As we reflect on the implications of the budget, upfront we would say it doesn’t directionally change our medium to long-term outlook. Our view is that the UK economy will continue to see an underlying cyclical recovery, one that is certainly not priced into equity values. However, we need to be mindful that the trajectory of the recovery may be shallower given the knock-on effects from some of the measures announced.
After the budget, the yield curve shifted upwards due to the budget’s inflationary implications and the increased likelihood rates may fall slower, which was not as far as previously expected. A move further supported by the subsequent Bank of England rate cut to 4.75%3 with an accompanying message of moderating the likely future pace of cuts.
-
Alongside the budget, the Office for Budget Responsibility’s growth prospects aligned in upgrading near term growth expectations yet took a slightly more cautious view on the medium-term prospects. Growth is still very much the direction of travel.
Not a Truss budget
10-year gilt yield
Source: Bloomberg as at 12 November 2024.
Vitally, this isn’t a repeat of Liz Truss's budget, with it sharp accompanying 1% shift in gilt yields.
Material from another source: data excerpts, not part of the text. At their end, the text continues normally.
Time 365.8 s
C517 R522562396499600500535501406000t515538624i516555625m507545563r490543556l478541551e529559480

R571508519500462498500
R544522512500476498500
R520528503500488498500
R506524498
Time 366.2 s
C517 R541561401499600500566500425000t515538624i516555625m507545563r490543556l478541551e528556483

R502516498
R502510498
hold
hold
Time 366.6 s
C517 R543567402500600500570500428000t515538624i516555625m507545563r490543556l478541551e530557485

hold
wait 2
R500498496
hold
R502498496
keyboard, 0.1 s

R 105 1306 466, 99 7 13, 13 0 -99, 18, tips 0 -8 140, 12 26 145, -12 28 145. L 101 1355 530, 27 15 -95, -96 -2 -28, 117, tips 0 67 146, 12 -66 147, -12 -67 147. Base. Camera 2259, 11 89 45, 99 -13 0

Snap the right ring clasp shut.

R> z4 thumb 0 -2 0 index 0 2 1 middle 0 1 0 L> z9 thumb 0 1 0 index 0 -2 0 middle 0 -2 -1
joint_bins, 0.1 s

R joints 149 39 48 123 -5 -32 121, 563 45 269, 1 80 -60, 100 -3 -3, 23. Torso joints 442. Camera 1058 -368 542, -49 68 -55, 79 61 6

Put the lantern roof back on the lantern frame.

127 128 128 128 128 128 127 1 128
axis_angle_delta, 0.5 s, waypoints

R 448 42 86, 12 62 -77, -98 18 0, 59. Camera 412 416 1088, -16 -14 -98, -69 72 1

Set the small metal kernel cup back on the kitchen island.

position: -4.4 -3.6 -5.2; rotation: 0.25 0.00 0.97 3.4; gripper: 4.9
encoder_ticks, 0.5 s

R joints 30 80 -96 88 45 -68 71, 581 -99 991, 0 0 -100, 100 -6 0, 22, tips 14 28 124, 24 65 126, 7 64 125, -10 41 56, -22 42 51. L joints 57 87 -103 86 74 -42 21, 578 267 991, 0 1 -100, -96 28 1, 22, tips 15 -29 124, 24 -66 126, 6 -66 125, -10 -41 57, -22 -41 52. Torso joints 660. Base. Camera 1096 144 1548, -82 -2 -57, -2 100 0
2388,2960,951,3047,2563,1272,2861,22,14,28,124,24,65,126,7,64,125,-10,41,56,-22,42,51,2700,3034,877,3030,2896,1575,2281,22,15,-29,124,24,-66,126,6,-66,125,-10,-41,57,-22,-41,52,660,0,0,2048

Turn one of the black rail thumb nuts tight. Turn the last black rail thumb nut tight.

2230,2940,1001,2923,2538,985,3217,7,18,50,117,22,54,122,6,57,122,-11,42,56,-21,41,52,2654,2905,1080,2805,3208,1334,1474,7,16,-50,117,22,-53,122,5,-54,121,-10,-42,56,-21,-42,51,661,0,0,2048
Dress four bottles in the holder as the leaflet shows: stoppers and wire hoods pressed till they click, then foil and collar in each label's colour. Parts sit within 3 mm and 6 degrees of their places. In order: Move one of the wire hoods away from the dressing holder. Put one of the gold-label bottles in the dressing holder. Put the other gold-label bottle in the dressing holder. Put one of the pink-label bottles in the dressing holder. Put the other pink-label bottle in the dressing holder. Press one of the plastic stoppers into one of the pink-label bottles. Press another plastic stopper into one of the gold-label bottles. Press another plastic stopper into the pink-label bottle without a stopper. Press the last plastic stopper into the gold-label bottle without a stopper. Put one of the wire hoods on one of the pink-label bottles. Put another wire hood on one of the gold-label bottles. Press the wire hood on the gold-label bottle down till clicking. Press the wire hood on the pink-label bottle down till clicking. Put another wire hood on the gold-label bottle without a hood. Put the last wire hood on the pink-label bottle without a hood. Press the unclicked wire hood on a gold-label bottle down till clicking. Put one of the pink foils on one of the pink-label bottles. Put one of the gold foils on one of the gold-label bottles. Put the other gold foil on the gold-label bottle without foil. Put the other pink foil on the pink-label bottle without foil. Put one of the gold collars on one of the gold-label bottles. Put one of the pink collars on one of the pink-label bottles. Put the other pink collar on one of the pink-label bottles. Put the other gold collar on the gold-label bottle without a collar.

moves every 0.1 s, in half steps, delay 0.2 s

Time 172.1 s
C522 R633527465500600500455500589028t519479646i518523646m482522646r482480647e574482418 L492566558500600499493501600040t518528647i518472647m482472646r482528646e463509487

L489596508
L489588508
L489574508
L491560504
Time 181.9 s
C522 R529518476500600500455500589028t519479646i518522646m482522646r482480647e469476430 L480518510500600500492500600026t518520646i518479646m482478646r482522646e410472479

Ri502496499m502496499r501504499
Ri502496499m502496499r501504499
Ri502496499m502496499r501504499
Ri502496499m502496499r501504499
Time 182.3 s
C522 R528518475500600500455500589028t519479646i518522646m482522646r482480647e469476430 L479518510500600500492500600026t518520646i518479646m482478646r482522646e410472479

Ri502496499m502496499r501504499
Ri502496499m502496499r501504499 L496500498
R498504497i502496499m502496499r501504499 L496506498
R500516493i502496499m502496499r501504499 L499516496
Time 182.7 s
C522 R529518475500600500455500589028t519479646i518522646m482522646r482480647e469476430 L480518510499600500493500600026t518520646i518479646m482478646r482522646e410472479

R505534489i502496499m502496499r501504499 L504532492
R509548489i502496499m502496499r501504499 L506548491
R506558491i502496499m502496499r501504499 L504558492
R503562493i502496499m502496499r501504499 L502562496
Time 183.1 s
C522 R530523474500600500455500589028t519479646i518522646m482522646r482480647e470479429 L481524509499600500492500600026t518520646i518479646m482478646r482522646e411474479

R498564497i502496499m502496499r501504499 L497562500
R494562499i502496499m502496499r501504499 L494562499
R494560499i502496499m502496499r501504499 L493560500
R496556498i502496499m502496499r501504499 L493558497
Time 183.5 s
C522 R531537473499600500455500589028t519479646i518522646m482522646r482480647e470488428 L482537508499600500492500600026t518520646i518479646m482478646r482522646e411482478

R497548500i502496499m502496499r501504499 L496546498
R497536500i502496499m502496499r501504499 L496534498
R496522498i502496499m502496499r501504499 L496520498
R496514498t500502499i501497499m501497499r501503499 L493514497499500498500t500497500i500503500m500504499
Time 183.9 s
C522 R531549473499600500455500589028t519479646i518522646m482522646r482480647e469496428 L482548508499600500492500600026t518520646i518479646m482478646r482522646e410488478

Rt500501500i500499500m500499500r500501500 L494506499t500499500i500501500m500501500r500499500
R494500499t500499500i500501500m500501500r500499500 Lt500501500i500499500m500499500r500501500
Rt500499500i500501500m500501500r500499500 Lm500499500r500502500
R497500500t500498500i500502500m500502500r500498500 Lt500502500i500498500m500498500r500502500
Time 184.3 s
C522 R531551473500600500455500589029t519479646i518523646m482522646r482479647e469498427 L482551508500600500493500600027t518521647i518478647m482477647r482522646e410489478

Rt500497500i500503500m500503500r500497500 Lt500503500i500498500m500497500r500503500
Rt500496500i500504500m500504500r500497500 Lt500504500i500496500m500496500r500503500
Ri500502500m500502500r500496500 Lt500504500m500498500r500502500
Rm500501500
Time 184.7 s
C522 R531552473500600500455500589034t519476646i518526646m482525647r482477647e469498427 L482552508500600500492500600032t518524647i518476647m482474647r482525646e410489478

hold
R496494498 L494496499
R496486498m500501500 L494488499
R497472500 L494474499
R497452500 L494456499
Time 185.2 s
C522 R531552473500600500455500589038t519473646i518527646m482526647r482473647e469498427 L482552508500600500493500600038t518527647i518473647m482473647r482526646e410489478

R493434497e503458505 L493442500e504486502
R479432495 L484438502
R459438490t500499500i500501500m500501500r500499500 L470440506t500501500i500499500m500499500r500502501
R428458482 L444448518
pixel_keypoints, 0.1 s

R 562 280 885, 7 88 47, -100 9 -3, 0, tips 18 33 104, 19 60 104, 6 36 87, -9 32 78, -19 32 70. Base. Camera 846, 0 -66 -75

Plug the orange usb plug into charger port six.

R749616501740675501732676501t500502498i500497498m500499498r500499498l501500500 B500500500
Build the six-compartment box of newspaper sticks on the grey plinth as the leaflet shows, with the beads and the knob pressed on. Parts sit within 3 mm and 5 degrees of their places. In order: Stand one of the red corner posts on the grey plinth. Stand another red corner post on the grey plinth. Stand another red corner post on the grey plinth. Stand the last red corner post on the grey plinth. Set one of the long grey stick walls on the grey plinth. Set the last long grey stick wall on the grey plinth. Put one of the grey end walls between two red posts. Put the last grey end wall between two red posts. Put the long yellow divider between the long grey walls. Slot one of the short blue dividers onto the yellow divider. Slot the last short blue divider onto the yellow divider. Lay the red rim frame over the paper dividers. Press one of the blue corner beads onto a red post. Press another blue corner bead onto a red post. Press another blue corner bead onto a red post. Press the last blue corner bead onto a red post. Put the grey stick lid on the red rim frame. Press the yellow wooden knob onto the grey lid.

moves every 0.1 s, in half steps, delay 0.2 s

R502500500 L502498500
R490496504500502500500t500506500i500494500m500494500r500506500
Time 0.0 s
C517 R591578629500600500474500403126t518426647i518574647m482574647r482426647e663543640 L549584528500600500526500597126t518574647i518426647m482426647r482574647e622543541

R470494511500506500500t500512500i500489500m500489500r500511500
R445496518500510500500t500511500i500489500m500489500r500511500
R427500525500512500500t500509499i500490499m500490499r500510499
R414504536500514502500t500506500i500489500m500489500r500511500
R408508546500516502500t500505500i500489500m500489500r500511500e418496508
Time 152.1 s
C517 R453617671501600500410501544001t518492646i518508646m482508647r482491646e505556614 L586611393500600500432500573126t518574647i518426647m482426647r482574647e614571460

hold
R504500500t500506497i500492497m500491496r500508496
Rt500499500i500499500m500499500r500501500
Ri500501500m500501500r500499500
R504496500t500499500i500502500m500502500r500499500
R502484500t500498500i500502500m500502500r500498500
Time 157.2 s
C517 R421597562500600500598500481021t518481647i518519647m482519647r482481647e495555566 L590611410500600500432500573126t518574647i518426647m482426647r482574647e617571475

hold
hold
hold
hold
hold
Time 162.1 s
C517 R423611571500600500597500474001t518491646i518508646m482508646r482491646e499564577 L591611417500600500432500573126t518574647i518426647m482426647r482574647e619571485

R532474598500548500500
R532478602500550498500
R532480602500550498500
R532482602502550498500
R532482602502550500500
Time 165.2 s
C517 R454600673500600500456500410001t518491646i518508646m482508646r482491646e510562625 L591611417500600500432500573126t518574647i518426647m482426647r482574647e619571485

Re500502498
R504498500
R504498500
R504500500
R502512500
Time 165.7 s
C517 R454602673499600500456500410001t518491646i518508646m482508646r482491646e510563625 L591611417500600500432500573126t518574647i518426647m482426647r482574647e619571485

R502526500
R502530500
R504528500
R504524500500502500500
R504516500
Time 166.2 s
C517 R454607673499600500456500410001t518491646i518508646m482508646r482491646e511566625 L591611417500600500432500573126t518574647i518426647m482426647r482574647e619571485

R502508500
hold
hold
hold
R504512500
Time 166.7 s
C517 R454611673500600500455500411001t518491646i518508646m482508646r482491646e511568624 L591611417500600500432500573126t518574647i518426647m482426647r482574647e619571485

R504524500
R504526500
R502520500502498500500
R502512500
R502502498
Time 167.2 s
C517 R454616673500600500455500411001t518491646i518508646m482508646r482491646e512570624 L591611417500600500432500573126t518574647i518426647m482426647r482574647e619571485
This was a much gentler move in yields.
The world has a striking habit of underestimating the UK. In the run up to the budget both the IMF4 and OECD5 upgraded their growth forecasts which now show the UK as one of the fastest growing economies in the G7, ahead of the eurozone but behind the US. Alongside the budget, the Office for Budget Responsibility’s growth prospects aligned in upgrading near term growth expectations yet took a slightly more cautious view on the medium-term prospects. Growth is still very much the direction of travel.
Real GDP growth
Source: Office for Budget Responsibility as at October 2024.
The consumer backdrop looks like a beneficiary of the budget. You’re seeing significant real wage growth through the increase in the National Living Wage, and no increase in direct taxation to “working people” (which we’ve now learnt should be interpreted as the majority of the population). This should be a big positive for consumption, the question then remains one of confidence. Will this simply result in an elevated savings rate, or will they go out and spend? While consumer balance sheets are strong, with saving rates potentially staying higher for longer, the temptation might be to defer discretionary expenditure.
The large tax raising measures were aimed at the business sector, specifically employment costs with a rise in employer National Insurance contributions. This is an additional cost headwind that many companies weren’t planning for. Many will need time to adopt a strategy to mitigate this cost and this may result in a hit to profitability. What is likely it that companies will look to mitigate the cost increase through a combination of greater productivity and efficiency, limiting future wage growth and increasing the price of the cost of the good or service. It’s an area will we be exploring in depth with our holdings once companies have worked through the detail.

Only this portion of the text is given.